Water pipes take Lod neighborhood out of the Third World
Samech Het neighborhood gets connected to municipal water system after suffering substandard water and sewer infrastructure; such cases occur when homes are built without permits.
The Arab Samech Het neighborhood in Lod reminds a visitor more of a developing country than a district in a city a short ride from Tel Aviv. But things have been looking up: Samech Het's homes have just been connected to the municipal water system.
Residents now have running water regularly, though they have to pay the municipality's water company that was set up three years ago for the privilege.
"Previously, there was just one pipe here that didn't supply enough for everyone, and pumps that we installed ourselves," said the chairman of the Samech Het neighborhood committee, Juman Shaban. "Sometimes there was no water at all. When they also arrange sewers for us, I'll throw a celebration."
The experience in Lod, a mixed city of Jewish and Arab residents, reflects a substandard water and sewer infrastructure in many places throughout Israel, especially in Arab neighborhoods where homes have been put up without building permits. In these cases, the houses were not connected to the municipal infrastructure.

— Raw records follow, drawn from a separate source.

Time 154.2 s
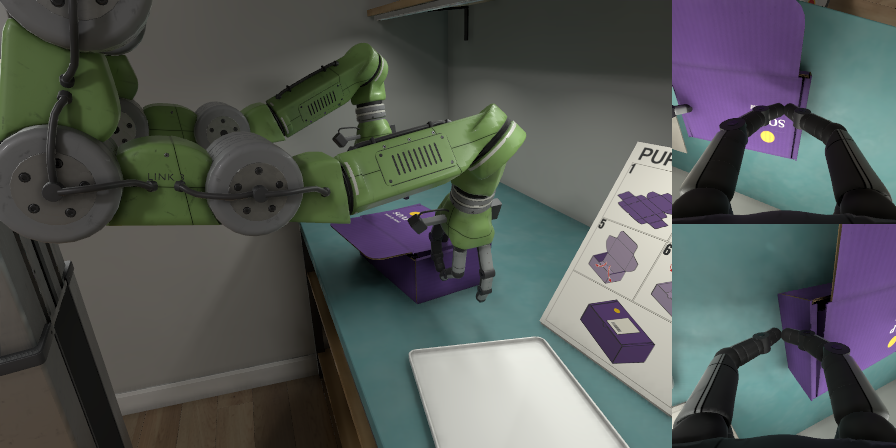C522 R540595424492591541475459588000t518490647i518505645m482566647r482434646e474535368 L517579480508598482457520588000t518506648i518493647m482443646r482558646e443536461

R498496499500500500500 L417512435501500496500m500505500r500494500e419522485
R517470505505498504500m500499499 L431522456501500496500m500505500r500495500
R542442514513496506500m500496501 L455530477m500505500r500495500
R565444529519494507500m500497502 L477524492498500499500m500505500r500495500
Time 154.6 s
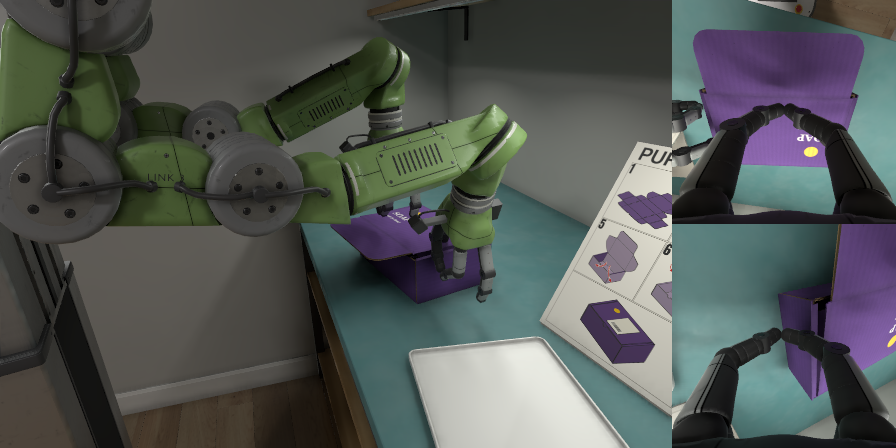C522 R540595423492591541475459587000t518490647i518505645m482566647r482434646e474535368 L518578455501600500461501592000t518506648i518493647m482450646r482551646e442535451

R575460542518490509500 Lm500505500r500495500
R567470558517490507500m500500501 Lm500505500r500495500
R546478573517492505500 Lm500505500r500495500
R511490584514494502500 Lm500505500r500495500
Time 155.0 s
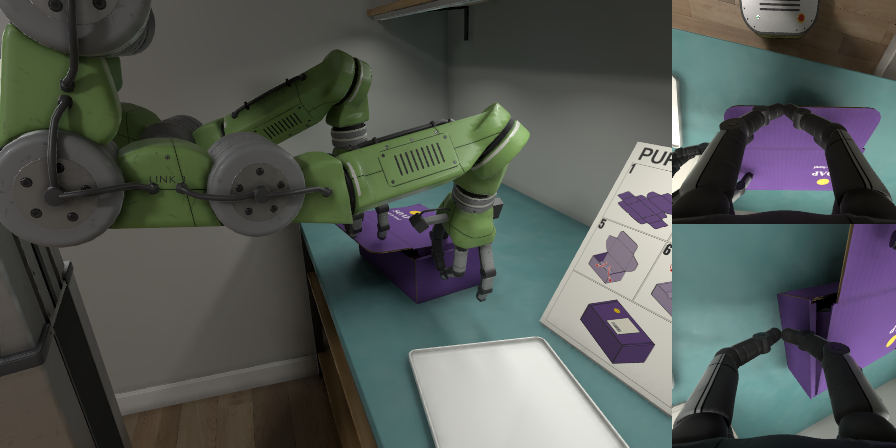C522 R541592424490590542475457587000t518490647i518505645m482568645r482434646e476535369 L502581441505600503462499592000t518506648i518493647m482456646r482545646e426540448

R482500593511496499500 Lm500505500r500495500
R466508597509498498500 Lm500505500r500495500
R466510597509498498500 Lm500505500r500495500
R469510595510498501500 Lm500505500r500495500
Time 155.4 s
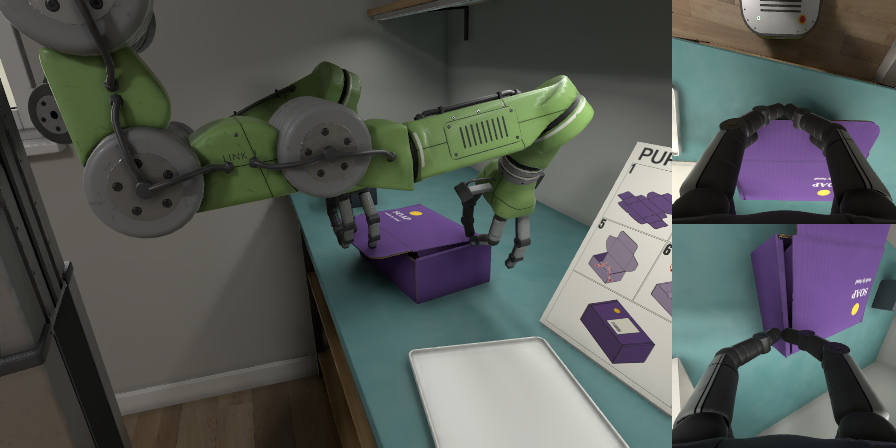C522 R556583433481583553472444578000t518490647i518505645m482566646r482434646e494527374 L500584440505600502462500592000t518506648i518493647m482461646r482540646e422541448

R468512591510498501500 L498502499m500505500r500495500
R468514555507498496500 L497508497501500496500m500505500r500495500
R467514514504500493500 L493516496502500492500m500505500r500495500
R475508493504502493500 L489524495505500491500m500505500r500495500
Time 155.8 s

In Lod, the problem affects several large neighborhoods that are home to tens of thousands of people. The whole town has suffered from feckless government for years.

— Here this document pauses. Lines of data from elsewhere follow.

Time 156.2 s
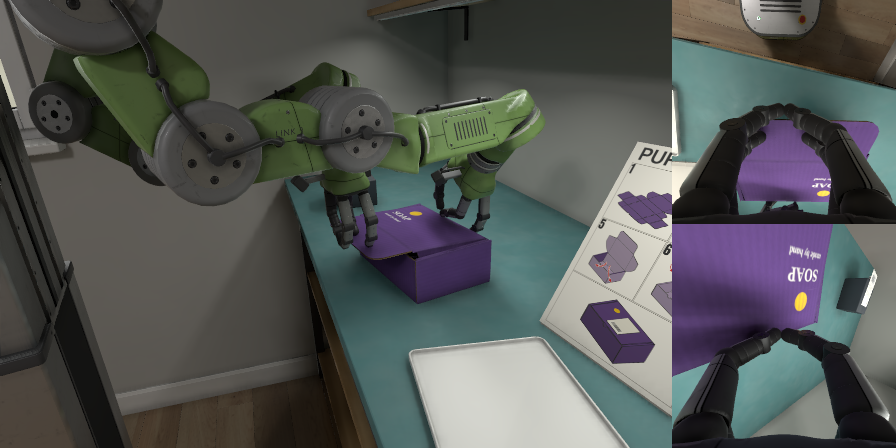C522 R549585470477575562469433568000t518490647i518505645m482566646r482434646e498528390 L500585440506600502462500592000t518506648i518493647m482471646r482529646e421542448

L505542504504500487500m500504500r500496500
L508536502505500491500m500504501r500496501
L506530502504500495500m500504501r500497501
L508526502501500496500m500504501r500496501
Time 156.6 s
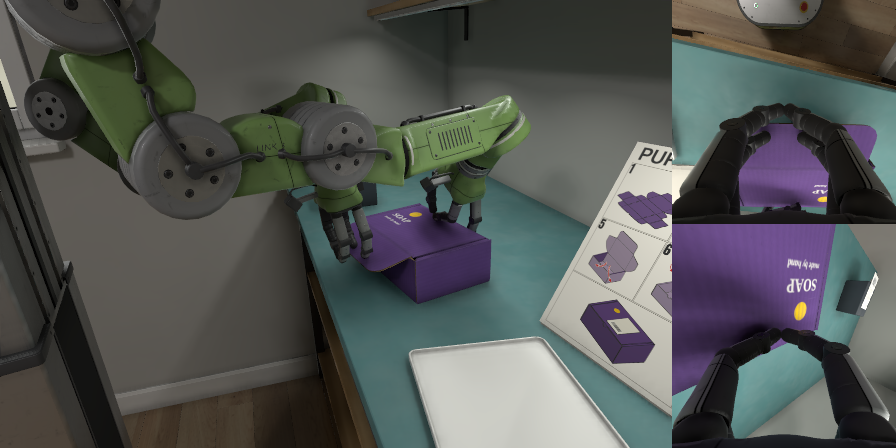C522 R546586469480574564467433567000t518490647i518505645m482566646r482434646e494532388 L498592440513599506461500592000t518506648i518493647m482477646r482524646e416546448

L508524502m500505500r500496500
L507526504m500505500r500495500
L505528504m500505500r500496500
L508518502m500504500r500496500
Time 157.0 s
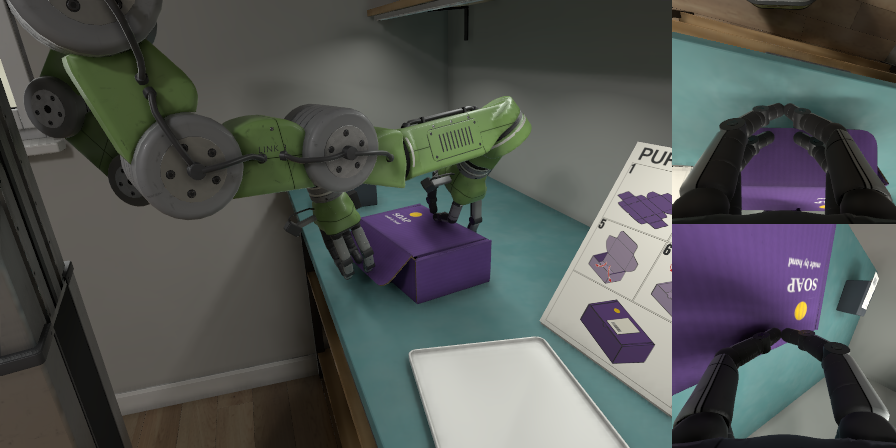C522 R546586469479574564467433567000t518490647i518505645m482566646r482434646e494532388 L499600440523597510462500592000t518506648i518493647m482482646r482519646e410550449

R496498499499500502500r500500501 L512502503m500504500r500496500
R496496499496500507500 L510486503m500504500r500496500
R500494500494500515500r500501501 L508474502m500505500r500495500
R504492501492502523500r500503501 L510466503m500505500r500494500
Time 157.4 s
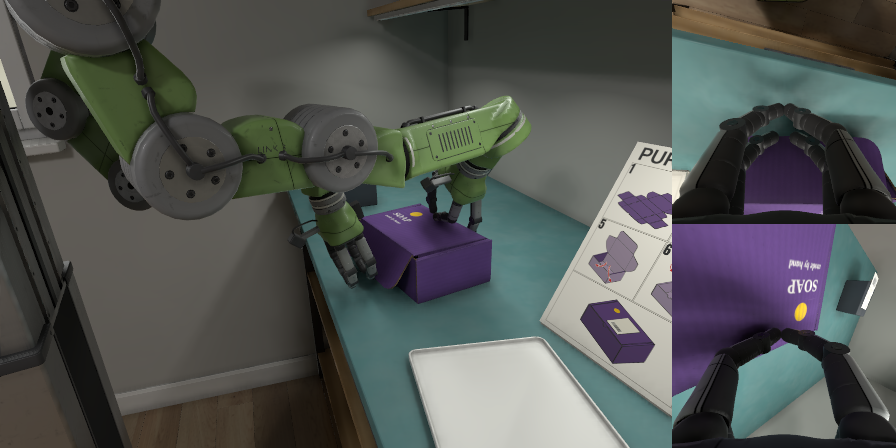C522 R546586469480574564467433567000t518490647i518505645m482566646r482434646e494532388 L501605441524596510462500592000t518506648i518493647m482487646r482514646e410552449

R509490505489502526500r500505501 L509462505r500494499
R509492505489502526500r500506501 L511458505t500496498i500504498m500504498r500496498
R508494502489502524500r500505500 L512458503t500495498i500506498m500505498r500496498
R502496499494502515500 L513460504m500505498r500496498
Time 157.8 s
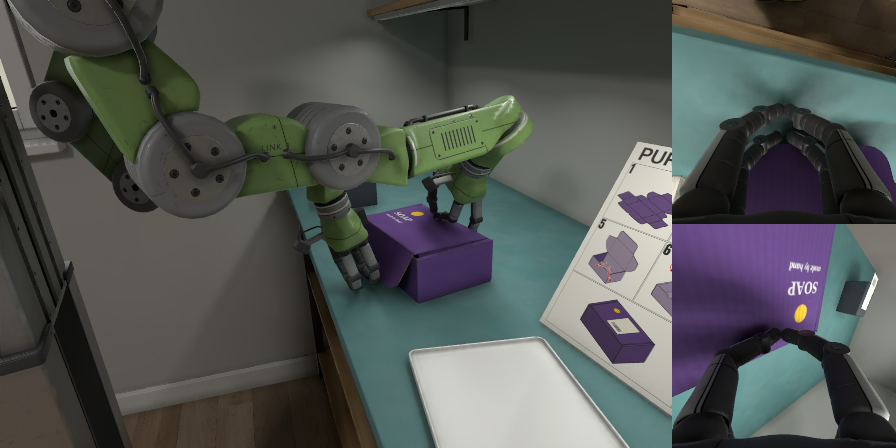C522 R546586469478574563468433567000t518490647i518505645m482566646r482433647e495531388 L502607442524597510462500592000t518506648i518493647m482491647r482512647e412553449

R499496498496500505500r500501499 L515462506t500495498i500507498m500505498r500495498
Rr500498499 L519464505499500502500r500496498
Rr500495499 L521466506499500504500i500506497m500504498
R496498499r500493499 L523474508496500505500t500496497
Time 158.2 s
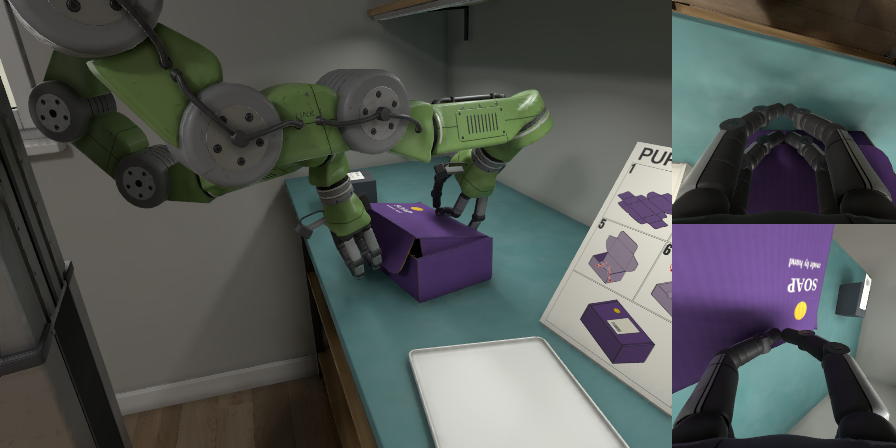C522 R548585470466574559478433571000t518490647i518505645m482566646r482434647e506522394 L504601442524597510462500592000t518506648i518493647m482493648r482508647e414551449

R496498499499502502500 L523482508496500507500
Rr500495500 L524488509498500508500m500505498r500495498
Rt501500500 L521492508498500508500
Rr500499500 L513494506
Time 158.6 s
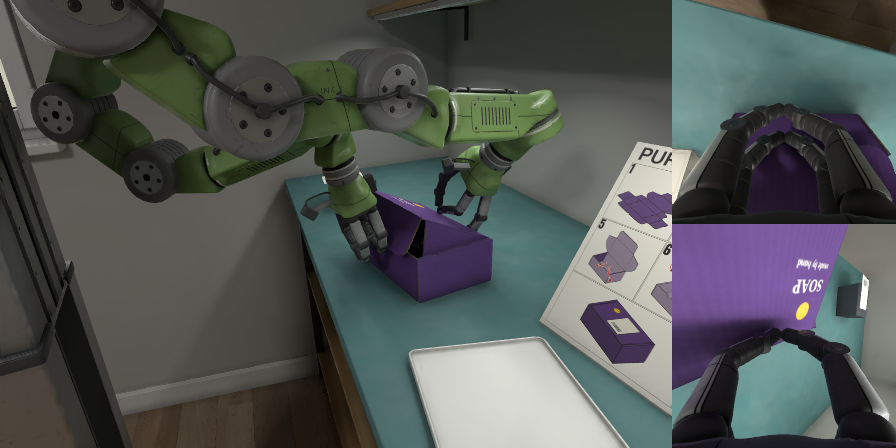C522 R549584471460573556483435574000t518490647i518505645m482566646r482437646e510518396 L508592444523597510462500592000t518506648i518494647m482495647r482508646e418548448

"When we started to operate, it turned out that 40 percent [of the water] was being wasted," said Moshe Ashkenazi, the CEO of the municipal water company. He said his staff does not know where all the wasted water is going, but the wastage has been reduced to 20 percent and will be curbed further. Many people in Lod have been illegally tapping into water lines.
Referring to Arab neighborhoods with many illegally built homes, Ashkenazi said "our approach is that if they're not going to demolish these homes, we have to provide them with basic services." After suffering severe financial woes, the Lod water company was allocated a special budget by the national Water Authority to upgrade the city's water grid.
New water lines have been installed throughout the city, mainly in Arab neighborhoods, and illegal tap-ins have been dismantled. In some places, old pipes were discovered that no one knew existed.
The improvements sometimes have to accommodate the existing reality. In one Arab neighborhood, for example, the water company encountered homes that were built illegally on top of a sewer line. The authorities decided they had no choice but to install a new parallel sewer line that could be properly maintained.
At another location, a school agreed to dig up and remove a sewer line from its grounds after the water company offered to build a new sports field. Ashkenazi said the entire sewer network in the Samech Het neighborhood will be completed shortly, which will also end the life of an unauthorized sewer pipe that has been spewing effluent into a nearby stream.